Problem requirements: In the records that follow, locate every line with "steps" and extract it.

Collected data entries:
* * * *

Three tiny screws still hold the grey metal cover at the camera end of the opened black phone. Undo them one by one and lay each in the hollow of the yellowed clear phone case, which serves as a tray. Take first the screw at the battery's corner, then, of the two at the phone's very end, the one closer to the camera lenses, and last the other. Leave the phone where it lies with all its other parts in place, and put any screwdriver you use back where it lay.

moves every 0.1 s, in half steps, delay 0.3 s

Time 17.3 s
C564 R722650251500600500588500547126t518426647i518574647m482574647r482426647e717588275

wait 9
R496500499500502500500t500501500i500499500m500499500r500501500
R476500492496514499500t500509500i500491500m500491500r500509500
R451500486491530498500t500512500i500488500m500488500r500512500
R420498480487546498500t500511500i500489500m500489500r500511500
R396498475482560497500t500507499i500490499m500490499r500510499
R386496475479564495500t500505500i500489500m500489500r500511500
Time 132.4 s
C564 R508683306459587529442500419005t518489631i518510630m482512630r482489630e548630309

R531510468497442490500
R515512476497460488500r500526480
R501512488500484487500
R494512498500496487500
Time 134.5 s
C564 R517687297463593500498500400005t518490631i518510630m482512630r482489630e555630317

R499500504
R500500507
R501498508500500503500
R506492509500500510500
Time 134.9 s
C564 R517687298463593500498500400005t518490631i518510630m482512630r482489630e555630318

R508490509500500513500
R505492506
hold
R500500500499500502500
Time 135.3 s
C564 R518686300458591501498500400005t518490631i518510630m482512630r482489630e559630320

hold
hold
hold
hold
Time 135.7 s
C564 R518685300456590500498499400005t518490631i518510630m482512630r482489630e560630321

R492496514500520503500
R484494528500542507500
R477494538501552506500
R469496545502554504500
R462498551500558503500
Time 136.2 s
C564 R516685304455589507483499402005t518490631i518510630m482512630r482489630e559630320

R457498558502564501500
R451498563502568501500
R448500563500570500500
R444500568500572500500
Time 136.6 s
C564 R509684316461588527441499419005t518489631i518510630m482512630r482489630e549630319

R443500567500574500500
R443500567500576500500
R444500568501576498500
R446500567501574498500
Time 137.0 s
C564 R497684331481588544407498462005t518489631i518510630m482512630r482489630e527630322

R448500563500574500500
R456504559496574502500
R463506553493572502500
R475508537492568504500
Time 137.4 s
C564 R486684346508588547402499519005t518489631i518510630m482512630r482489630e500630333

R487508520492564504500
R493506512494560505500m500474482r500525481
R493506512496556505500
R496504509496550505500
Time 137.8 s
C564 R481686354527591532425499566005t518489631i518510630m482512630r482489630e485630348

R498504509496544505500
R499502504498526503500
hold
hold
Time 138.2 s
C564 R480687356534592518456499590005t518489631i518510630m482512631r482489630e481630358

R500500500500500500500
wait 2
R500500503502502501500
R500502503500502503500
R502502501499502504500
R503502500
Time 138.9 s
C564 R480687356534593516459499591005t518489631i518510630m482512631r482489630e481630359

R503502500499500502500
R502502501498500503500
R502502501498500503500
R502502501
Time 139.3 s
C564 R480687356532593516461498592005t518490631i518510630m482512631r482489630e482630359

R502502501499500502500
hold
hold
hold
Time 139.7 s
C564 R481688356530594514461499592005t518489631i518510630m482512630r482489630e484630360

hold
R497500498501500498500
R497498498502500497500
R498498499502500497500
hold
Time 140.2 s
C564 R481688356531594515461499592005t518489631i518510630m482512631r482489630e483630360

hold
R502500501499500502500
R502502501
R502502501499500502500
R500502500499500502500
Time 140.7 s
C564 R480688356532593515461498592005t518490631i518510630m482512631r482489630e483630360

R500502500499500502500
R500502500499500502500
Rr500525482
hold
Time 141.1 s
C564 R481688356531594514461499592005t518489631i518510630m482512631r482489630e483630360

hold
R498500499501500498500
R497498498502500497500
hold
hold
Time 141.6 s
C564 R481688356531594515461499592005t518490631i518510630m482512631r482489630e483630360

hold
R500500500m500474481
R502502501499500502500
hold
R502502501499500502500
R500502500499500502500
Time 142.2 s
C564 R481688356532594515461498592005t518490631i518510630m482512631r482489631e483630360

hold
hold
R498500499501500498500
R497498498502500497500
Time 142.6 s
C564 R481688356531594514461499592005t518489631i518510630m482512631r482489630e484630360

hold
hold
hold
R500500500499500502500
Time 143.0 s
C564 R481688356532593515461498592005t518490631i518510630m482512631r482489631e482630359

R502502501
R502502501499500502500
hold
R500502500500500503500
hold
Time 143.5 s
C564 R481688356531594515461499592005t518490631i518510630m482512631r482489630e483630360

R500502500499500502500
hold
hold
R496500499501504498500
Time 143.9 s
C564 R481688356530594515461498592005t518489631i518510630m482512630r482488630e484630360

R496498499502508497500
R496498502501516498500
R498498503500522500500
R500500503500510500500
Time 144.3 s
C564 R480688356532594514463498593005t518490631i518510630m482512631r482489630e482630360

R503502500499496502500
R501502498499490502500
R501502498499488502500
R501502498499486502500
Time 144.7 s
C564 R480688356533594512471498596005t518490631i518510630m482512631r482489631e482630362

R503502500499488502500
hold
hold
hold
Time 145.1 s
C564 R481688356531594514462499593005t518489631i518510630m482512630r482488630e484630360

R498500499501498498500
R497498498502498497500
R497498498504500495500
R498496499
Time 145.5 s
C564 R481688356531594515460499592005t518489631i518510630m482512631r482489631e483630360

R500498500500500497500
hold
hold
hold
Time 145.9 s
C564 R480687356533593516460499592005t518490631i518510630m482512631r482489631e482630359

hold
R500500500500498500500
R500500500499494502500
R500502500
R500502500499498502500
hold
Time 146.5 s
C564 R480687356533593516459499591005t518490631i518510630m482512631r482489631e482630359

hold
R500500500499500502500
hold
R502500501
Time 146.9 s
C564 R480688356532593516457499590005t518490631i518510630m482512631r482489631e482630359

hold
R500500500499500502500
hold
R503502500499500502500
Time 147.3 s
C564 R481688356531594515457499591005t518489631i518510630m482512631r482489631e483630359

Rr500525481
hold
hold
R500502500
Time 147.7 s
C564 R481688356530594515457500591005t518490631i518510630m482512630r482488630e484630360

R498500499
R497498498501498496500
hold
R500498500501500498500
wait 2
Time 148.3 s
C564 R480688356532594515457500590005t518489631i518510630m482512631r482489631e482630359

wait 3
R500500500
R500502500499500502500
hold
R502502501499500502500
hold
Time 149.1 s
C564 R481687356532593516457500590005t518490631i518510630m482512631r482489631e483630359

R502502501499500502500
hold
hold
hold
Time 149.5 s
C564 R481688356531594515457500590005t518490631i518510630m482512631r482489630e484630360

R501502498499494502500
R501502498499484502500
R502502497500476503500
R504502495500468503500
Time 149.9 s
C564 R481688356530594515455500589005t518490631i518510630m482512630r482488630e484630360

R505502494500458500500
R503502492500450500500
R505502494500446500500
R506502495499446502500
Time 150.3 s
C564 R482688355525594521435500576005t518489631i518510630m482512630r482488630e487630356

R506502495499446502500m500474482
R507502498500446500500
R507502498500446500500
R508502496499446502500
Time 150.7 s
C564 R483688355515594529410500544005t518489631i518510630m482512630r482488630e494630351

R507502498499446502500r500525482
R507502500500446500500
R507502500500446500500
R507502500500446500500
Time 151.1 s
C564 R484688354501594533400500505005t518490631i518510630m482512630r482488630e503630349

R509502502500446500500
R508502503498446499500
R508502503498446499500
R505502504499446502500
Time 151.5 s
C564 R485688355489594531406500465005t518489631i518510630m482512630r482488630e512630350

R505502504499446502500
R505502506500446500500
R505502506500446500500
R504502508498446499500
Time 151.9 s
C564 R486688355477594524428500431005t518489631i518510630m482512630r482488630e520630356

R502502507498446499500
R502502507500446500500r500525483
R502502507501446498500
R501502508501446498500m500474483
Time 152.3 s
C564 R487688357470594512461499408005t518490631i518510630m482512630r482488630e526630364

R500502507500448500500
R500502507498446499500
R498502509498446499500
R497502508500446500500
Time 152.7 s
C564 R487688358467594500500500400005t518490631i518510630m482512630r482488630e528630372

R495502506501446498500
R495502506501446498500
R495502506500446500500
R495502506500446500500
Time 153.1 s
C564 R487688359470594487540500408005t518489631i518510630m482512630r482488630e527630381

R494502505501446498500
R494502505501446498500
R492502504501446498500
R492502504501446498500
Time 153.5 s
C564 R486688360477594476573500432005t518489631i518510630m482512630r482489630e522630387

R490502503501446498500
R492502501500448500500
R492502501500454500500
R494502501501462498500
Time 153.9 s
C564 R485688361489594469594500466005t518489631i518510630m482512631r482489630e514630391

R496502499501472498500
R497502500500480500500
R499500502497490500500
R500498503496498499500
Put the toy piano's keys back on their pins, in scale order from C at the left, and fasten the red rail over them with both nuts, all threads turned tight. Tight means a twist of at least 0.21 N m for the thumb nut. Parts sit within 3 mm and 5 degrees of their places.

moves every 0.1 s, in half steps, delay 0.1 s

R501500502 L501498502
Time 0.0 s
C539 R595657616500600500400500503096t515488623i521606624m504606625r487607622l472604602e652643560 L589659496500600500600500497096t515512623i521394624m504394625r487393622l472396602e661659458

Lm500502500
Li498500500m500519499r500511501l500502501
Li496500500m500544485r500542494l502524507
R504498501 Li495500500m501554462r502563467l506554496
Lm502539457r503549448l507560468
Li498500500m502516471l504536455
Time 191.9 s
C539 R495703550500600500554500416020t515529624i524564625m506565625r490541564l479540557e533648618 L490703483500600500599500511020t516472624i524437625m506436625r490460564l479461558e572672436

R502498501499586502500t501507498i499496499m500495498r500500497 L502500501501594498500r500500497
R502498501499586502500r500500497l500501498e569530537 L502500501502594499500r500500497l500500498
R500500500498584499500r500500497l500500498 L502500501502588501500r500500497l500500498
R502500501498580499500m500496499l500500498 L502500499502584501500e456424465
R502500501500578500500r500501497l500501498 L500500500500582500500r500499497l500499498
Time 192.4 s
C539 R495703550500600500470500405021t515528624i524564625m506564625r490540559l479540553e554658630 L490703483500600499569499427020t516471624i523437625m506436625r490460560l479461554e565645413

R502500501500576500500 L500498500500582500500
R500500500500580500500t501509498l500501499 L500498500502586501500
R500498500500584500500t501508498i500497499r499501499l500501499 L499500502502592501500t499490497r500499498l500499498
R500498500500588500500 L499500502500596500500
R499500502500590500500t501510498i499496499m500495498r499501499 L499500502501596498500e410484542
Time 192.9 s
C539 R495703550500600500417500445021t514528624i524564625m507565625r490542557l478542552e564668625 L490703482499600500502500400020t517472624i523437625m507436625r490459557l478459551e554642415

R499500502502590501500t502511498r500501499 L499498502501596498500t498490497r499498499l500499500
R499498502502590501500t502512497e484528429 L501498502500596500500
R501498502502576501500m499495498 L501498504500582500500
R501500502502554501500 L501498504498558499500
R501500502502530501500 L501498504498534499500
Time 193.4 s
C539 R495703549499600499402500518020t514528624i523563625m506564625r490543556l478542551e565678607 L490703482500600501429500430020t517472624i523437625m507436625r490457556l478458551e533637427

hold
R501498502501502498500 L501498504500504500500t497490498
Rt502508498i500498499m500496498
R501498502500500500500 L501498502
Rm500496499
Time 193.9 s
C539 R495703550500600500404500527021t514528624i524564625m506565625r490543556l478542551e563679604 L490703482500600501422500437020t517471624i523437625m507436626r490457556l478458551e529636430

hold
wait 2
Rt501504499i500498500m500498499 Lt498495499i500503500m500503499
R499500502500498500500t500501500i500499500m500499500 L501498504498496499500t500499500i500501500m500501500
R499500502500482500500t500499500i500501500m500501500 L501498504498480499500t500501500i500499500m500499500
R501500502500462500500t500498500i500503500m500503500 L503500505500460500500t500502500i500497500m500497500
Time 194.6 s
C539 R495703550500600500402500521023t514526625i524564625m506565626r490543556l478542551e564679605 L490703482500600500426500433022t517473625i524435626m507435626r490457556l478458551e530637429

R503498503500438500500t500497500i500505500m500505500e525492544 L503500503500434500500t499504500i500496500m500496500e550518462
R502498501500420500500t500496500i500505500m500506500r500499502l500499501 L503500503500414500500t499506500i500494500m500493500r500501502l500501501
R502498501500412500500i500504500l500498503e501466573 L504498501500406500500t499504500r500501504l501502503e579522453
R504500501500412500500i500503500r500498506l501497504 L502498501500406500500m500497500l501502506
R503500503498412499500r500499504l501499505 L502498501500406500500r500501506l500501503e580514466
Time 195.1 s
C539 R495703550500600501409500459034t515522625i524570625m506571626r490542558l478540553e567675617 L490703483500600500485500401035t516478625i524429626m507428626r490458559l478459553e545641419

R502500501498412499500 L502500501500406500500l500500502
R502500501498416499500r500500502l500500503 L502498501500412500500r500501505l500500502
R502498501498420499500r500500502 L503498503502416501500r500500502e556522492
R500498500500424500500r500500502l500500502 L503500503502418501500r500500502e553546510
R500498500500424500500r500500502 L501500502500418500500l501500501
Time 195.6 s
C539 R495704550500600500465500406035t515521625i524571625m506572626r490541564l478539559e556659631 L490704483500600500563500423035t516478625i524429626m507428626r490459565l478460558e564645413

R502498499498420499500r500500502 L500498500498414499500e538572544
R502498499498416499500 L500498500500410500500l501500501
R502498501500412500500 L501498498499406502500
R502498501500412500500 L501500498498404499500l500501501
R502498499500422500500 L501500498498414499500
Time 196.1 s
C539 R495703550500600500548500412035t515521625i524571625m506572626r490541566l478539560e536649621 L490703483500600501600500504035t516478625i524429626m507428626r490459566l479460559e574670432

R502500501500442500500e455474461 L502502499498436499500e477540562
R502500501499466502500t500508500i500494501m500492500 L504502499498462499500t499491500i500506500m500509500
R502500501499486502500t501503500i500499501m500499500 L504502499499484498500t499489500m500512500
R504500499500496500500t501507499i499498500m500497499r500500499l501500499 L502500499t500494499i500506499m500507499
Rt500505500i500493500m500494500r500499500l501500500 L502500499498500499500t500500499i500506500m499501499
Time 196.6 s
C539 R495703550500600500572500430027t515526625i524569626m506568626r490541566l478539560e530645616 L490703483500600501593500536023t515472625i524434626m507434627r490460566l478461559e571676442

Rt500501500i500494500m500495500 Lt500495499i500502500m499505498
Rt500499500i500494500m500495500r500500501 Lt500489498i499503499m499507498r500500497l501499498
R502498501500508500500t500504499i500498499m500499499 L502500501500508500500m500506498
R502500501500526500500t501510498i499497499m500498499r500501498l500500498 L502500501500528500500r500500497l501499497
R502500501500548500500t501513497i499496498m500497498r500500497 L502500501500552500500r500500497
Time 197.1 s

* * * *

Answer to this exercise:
moves every 0.1 s, in half steps, delay 0.3 s
moves every 0.1 s, in half steps, delay 0.1 s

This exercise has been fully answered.